Constantemente preciso respirar fundo quando me lembro disso. Ela não avisou ao pediatra que me dava chá de camomila, nem avisou que tomava na gravidez, ela só parou de me dar o chá quando eu gorfei no pediatra e o cheiro de camomila subiu alcançando as narinas dele, e enfim fui salva de continuar com o chá. Apesar de tudo, fui criada com muito amor, ou pelo menos fui criada desse jeito até aos nove anos. Desde a separação de meus pais, é como se eu estivesse sozinha a todo o tempo, meu pai praticamente mora em seu trabalho e mamãe com seu trabalho de aeromoça não pode me ver por muito tempo, pelo menos nas férias consigo viajar com ela pelo mundo é assim colecionando memórias dos nossos momentos de mãe e filha.

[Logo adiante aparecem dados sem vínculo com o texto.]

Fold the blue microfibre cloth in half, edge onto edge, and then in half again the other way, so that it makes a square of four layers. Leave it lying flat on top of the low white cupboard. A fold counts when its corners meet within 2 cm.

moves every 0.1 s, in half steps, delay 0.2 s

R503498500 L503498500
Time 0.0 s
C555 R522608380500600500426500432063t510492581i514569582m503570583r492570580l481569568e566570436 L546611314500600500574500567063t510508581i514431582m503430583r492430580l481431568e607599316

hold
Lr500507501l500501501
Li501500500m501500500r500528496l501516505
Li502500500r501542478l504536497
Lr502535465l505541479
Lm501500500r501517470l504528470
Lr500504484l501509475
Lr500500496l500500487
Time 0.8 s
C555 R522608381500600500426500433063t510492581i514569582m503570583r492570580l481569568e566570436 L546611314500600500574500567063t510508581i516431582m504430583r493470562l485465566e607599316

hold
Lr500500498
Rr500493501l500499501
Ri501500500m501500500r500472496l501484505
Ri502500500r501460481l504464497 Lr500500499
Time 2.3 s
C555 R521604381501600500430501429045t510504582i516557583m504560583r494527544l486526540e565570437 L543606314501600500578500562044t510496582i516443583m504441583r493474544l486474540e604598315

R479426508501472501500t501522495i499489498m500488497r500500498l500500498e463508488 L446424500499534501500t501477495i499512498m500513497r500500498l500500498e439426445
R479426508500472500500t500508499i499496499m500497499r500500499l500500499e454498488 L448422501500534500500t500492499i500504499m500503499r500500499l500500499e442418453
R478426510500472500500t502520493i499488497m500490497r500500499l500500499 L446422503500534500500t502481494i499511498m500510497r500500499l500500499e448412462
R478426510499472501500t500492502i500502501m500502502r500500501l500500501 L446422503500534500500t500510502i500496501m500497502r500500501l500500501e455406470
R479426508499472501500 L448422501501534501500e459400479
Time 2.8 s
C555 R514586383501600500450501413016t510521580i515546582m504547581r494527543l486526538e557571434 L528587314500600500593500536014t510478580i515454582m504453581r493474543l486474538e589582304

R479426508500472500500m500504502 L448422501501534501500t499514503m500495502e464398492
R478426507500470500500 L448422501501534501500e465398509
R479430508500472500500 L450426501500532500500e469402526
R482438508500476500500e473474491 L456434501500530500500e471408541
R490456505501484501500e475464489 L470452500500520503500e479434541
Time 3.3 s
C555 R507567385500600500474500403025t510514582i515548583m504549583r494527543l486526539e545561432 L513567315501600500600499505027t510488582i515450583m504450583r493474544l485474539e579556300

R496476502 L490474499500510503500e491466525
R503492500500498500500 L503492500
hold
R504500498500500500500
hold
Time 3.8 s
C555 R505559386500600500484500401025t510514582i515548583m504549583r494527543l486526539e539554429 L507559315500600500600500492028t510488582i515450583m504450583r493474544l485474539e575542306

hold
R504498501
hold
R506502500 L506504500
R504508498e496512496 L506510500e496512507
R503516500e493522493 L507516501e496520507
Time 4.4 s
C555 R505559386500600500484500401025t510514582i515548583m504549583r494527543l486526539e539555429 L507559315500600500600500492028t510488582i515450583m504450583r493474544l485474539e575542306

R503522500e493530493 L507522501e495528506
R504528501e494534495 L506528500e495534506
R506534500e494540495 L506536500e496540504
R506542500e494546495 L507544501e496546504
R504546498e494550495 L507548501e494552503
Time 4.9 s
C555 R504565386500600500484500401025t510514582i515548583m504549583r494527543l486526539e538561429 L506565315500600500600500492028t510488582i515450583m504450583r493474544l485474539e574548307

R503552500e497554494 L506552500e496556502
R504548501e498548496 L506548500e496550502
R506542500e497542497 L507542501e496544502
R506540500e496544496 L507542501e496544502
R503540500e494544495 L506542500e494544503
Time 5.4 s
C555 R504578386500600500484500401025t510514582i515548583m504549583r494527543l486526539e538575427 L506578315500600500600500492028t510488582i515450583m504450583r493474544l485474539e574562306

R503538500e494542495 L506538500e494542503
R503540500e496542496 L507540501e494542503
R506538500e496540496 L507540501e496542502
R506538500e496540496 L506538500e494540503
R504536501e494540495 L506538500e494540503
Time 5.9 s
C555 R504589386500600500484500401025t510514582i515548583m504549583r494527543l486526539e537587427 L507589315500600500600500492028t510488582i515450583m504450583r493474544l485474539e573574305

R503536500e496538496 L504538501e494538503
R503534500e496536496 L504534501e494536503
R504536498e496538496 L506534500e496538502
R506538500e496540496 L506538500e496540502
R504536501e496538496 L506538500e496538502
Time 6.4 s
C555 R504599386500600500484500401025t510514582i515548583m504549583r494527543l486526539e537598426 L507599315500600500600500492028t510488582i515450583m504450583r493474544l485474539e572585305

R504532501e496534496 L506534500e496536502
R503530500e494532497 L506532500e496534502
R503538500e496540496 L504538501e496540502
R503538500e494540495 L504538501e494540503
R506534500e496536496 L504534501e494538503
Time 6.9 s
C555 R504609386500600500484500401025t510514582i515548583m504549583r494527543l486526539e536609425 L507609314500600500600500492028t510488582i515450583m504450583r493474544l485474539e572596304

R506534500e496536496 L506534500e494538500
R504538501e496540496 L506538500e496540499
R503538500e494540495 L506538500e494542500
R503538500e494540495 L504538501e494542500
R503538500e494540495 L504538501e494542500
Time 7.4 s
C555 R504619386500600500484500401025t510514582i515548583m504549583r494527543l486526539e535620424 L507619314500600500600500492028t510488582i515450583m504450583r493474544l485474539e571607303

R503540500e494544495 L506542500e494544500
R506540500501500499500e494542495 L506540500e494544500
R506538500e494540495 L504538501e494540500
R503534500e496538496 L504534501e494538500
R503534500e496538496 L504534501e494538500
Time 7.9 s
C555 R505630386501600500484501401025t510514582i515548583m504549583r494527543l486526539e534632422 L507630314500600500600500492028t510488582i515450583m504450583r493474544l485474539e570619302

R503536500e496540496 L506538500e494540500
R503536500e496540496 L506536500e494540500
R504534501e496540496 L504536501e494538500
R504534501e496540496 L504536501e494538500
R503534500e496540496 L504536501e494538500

Suspiro imersa em meus pensamentos, quando abro meus olhos vejo que estou sentado em posição de borboleta me alongando para mais um treino de karatê, tive sorte do sensei não prestar atenção ao alongamento dos alunos de faixa azul e ele não vai prestar atenção em sua única aluna de faixa marrom, gosto de me destacar em tudo que faço, se ouso entrar em algo novo, eu preciso fazer perfeito já que a pessoa que me ensina está dando um pedaço do seu dia só para que alguém inexperiente aprenda, e em lutas o meu oponente treinou por anos até chegar aonde está, não dar o meu melhor no que faço é dizer que tudo que as pessoas que me ensinaram, que me ajudaram, que foram meus oponentes perderam anos de suas vidas para uma garota que experimentar algo novo e nem ao menos levou a sério.
— Você está bem? — Rilley me pergunta — se não estiver pode ir descansar na enfermaria, posso dar a aula aos novatos no seu lugar hoje.
Rilley é a minha colega atual, digo atual pois a cada ano troco de escola, as vezes não chega a durar ano e sim meses, Rilley foi a primeira garota a se aproximar de mim quando fui matriculada no primeiro ano. Ela foi a primeira colega a ser considerada atual por mais tempo, fizemos um ano de amizade e já estamos em maio, oficialmente temos um ano e três meses de amizade, um novo recorde em minha vida agitada.
— Estou bem, só me perdi em meus pensamentos — tento dar um sorriso animador, mas não tem nada de animador em mim no momento, relembrar do passado me trás micro pontadas em meu coração, antigamente era pior.
Terminamos o alongamento, Rilley e eu fomos aos alunos de faixas brancas os instruir de como se alongar sem se machucar.
— Vai fazer o que neste final de semana? — ela me pergunta enquanto ajuda uma garota a tocar os dedos dos pés —
— Vou sair com o Jake, ele me convidou para ir ao cinema — mudo para a posição borboleta e os alunos começam a me copiar —
— Vai sair os dois dias com ele?
— Não, vamos sair no sábado e domingo ficarei em casa com meu pai preparando para a chegada da mamãe.
Rilley dá uma risada baixa.
— Que foi? — indago —
— Acho fofo a sua infantilidade de chamar a sua mãe de mamãe.
— Eu não ligo para o que acham sobre isso, só a minha opinião importa quando o assunto é como eu chamo os meus pais — me levanto ficando de pé, seguro a minha perna direito com as duas mãos me equilibrando em uma perna — não falto com respeito com eles, não vejo o mal de chamar minha mãe de mamãe.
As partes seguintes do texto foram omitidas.